I might could use a shrink, I don’t know, but I think it’s a great kindness on my part not to talk to a grief counselor. I mean there has been years to process the grief, and, if I talked I might point out how you don’t leave hospice messages on voice mail, how very last minute to this party she is and …. I don’t know, I have nothing kind for her and she has nothing whatsoever for me. I might be underestimating her, but I don’t think, based solely on her chirpy cheery voice on my voice mail, that she’d understand the grunting of hogs of the slapping of wet meat.
That I come from a completely different planet is not the fault of the locals, it’s mine, I own it. I’m not being patronizing, if I really needed grief counseling though I’d probably use a bartender. I’m not suggested I’m put together well or have a stiff upper lip or anything, just that in terms of my fathers death it’s a relief that he is at peace; mourning the guy he used to be, well, I’ve done that. I’ve been fairly gracious about most of the people who are just catching up to that. I have a feeling the hospice lady isn’t equipped to deal the sort of thing I would probably need to talk to a shrink about if I went around talking to shrinks.
I don’t really think my head is a much darker place than anyone elses, I just don’t stuff the darkness away in tidy little cubby holes it’s all piled on the floor and reeks of gasoline, and very little of that darkness is without cause, almost none is a phobia. I could be mistaken about the grief counselor, but I’m not about the darkness.

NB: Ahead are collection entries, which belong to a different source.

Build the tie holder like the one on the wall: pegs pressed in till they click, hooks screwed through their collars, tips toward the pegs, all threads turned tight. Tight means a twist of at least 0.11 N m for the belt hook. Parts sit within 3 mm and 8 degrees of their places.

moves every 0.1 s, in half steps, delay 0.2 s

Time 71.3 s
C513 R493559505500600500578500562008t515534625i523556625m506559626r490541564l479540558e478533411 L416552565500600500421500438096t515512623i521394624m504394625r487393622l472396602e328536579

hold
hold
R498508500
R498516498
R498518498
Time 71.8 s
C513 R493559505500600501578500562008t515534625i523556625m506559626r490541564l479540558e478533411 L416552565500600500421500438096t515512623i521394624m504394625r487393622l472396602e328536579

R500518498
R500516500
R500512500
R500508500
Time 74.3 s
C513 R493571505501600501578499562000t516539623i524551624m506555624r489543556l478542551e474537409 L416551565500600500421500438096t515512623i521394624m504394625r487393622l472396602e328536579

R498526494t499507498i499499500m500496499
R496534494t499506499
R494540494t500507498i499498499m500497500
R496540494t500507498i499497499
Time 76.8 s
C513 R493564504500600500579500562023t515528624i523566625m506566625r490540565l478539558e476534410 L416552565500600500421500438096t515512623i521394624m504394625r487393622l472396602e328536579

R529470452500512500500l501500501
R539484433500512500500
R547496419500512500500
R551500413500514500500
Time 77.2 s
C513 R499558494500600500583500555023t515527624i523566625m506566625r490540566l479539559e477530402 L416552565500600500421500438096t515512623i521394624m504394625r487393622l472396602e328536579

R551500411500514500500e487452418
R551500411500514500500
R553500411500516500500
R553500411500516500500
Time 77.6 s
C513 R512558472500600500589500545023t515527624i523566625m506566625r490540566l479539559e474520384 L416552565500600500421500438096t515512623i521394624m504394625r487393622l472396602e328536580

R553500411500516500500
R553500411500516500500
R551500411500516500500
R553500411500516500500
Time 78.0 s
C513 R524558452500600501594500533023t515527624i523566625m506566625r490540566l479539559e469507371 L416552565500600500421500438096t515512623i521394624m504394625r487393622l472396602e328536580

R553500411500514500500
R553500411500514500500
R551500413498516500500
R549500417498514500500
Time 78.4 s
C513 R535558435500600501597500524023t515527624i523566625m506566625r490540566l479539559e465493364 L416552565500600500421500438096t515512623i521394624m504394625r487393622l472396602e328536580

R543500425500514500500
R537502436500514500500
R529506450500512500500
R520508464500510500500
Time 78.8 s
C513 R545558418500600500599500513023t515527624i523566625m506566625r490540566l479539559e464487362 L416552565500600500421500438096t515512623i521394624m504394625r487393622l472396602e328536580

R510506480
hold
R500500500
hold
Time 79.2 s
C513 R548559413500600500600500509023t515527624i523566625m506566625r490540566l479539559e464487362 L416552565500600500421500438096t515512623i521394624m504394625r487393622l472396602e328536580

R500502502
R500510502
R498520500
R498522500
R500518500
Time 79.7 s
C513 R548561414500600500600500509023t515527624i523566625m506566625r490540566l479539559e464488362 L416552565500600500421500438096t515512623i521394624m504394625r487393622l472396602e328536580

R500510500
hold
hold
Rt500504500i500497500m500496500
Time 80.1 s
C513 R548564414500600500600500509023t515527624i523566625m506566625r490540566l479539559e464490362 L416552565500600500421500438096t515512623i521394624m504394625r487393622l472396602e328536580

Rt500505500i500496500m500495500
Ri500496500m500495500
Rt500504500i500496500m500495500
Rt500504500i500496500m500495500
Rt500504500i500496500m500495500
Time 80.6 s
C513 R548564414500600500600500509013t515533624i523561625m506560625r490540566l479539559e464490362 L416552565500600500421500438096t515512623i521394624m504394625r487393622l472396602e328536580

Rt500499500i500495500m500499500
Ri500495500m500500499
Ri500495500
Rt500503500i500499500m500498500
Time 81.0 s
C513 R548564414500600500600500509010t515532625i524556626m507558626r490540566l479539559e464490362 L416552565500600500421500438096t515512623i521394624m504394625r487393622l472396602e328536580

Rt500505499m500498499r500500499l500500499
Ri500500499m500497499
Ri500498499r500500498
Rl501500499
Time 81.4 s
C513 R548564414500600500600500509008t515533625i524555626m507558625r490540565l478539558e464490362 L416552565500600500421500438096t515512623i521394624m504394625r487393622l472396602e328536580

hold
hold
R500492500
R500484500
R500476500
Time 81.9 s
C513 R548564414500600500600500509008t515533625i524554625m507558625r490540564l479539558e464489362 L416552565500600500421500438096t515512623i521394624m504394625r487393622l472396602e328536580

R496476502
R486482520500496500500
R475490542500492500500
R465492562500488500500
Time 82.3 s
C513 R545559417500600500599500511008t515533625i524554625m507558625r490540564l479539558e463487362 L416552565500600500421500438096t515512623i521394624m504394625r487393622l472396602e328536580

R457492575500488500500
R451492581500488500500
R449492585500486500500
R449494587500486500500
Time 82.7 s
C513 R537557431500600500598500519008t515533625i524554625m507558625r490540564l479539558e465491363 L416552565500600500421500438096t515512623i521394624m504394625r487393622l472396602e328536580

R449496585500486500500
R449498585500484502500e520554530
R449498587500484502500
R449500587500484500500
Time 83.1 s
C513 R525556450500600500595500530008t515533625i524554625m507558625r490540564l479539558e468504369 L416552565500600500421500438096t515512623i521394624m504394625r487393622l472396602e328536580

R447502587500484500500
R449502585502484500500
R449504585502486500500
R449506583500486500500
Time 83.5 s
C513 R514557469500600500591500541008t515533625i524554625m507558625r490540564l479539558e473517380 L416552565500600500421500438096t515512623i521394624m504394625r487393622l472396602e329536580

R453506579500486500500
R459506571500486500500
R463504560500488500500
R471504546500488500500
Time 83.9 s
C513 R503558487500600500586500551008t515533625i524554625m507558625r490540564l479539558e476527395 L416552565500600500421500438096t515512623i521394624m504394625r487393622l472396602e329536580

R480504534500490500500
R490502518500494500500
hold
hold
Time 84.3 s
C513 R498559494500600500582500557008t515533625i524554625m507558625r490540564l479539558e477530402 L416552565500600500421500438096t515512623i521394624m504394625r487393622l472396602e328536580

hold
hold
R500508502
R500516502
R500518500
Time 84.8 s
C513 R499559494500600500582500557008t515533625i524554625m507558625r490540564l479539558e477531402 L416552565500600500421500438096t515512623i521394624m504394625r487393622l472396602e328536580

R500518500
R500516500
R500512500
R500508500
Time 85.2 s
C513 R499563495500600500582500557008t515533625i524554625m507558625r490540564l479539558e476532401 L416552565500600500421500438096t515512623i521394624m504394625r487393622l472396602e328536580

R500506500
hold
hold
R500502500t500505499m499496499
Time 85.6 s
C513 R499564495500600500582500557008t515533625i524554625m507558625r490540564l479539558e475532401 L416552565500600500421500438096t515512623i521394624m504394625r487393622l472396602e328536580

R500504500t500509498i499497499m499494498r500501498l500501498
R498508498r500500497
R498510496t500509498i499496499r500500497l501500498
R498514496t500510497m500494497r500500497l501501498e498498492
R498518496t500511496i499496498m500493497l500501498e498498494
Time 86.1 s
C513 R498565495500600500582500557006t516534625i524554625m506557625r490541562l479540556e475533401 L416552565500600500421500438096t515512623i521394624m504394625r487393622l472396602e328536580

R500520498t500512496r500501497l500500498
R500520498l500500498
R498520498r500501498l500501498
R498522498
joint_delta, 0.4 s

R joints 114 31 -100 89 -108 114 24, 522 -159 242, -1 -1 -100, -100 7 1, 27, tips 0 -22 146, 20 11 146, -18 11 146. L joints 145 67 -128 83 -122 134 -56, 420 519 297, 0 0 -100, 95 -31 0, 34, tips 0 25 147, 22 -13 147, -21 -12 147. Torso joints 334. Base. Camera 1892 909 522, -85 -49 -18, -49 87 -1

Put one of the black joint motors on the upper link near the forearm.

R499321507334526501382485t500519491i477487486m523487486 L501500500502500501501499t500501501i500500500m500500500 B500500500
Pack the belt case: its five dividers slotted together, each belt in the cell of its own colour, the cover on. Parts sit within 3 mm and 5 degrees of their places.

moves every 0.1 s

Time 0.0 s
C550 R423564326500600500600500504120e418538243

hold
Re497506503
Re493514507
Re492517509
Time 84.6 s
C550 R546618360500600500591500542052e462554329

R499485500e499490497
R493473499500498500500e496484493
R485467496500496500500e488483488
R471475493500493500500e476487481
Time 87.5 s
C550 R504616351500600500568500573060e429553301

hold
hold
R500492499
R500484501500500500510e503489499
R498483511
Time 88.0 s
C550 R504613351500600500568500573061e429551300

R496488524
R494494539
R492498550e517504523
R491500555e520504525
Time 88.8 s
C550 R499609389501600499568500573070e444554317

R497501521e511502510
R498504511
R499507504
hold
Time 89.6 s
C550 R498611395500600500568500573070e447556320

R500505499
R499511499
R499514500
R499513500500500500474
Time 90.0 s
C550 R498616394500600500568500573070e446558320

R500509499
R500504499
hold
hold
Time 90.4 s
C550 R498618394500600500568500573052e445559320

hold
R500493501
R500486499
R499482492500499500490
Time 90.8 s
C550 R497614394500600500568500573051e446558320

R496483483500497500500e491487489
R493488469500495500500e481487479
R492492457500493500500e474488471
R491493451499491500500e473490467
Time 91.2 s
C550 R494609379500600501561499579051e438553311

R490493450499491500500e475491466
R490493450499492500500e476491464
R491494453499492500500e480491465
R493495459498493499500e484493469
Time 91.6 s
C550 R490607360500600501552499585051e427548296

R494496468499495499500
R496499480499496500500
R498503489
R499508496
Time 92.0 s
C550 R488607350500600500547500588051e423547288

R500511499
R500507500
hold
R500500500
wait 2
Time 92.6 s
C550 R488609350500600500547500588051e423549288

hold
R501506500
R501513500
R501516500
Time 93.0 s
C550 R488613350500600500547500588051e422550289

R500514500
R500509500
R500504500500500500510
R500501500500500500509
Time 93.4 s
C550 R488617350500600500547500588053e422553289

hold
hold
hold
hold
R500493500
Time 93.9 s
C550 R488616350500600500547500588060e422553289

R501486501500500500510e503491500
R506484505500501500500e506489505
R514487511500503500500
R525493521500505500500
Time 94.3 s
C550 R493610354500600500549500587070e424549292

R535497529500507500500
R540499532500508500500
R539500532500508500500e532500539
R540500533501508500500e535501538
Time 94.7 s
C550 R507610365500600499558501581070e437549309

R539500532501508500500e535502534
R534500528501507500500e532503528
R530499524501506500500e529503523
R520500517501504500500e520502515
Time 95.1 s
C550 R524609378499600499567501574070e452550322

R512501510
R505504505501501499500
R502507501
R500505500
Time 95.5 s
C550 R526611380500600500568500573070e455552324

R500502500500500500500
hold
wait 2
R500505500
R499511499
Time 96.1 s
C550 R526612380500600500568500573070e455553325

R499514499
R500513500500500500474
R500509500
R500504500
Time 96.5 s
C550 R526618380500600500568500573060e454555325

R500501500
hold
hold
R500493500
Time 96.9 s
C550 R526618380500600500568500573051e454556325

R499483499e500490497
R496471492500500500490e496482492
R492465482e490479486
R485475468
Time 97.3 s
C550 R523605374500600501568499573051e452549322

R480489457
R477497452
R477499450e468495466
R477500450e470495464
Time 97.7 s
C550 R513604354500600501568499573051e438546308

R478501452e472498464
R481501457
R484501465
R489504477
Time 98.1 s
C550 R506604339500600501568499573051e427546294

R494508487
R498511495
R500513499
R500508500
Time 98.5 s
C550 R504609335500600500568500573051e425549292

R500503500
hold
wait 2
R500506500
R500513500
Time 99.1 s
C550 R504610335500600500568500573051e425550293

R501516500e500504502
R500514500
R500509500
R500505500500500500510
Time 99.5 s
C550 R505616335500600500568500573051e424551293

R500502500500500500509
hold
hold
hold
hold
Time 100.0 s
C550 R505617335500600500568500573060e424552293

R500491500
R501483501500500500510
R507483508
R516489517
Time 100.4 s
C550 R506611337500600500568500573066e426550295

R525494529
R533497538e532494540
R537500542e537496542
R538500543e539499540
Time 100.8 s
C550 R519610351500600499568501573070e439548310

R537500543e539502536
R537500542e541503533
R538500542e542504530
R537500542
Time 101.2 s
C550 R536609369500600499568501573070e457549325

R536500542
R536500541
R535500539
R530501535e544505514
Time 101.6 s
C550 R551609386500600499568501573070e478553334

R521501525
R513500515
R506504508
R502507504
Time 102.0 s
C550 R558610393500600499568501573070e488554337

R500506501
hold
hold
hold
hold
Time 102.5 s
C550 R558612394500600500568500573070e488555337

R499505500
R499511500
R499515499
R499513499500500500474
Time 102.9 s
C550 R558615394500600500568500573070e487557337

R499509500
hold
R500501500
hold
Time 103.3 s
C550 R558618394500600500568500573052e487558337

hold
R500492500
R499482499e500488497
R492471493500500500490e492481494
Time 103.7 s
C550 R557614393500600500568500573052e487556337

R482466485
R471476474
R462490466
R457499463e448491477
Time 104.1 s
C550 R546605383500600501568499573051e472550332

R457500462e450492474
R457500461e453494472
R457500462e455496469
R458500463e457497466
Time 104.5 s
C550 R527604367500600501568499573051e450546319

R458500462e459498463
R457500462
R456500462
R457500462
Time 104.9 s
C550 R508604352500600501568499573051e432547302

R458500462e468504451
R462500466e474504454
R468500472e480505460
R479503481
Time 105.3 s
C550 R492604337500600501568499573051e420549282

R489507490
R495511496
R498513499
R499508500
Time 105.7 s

I could sum up what my goal from counseling would be if I went to any counseling; What the fuck am I supposed to do next? I know it’s not very original, might be the least original thing ever, and I know too shrinks don’t answer questions like that. The decimation of a pig pen, the acoustics of grunts and the slapping of wet meat on the beat against a wooden plank is exactly the answer to what the fuck I’m supposed to do next, well, maybe not the answer, but it’s exactly how I’m prone to frame the question.
You’ll notice that if I had a qualm about telling y’all I disenqualmed myself with a quickness. As I have long anticipated my fathers death due to his steady decline, y’all have long expected me to tumble down the hill to crazy and sip tea with the maddogs and Englishmen in the noon day sun.